Vzr. Rechtbank Midden-Nederland 22 september 2017, IEF 17216; ECLI:NL:RBMNE:2017:5061 (Uitvaartverzorging Puur) Inbreuk handelsnaam. Eiser begeleidt en verzorgt uitvaarten vanaf 2010 en vordert dat gedaagden elk gebruik van de aanduiding "Puur" in hun handelsnamen of anderszins staken. Gedaagde houdt zich bezig met stervens-, uitvaart- en rouwbegeleiding vanaf oktober 2016. Beide handelsnamen bestaan uit drie woorden en beginnen met het woord "Puur". De voorzieningenrechter constateert dat puur het kenmerkende bestanddeel van beide handelsnamen is, de overige woorden zijn zuiver beschrijvend. Partijen verschillen van mening of zij precies dezelfde activiteiten verrichten, maar vastgesteld moet worden dat zij in ieder geval overlappende activiteiten hebben, namelijk uitvaartverzorging. Gelet op de overlap in activiteiten en werkgebied acht de voorzieningenrechter aannemelijk dat het gevaar bestaat dat het publiek vanwege de geringe afwijkingen tussen beide handelsnamen, de ondernemingen met elkaar zal verwarren. Gedaagde maakt met haar handelsnaam inbreuk op de handelsnaam van eiser en moet binnen vier weken de aanduiding "puur" in hun handelsnaam staken.  

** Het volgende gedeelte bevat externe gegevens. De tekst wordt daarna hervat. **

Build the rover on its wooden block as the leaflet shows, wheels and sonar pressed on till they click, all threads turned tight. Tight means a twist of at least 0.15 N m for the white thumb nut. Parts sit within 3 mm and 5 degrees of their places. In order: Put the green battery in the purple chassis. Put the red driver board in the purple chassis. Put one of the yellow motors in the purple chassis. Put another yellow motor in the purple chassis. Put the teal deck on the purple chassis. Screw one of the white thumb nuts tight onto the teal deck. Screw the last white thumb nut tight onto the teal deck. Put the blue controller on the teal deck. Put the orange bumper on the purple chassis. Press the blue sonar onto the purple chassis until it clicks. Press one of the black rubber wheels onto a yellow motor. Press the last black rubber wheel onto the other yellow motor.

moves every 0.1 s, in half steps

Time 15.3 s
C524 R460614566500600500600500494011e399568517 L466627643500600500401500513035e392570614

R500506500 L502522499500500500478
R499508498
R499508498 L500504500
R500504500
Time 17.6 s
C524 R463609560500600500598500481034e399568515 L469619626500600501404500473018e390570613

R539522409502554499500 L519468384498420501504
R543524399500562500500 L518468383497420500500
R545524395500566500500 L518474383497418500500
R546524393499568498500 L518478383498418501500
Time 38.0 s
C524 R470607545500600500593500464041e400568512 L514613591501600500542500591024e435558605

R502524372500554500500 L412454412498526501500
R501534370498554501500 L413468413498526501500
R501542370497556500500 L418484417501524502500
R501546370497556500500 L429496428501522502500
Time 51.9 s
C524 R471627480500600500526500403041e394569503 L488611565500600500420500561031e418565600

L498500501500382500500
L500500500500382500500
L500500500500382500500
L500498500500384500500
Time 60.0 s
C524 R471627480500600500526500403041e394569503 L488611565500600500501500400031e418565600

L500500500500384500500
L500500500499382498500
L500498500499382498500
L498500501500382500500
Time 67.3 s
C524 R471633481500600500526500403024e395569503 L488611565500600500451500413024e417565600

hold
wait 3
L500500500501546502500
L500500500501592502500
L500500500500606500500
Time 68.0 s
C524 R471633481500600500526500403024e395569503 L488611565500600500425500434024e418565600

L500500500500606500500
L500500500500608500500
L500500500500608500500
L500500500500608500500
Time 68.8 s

4.4. Het kenmerkende bestanddeel van beide handelsnamen is het woord “ puur ”. Niet alleen omdat de handelsnamen daarmee beginnen, maar ook omdat de overige woorden van de handelsnaam zuiver beschrijvend van aard zijn. Gedaagde heeft gesteld dat hetzelfde geldt voor het woord puur , maar de voorzieningenrechter volgt haar daarin niet. Dit woord komt maar in een beperkt deel van de handelsnamen van uitvaartorganisaties voor (4 à 5, en dan over het land verspreid). Het kan zijn dat meer uitvaartorganisaties op hun websites het woord “ puur ” gebruiken, maar dat betekent niet dat klanten, die maar in beperkte mate met uitvaartorganisaties te maken hebben, dit woord zo sterk associëren met dergelijke organisaties dat het beschrijvend van aard is geworden.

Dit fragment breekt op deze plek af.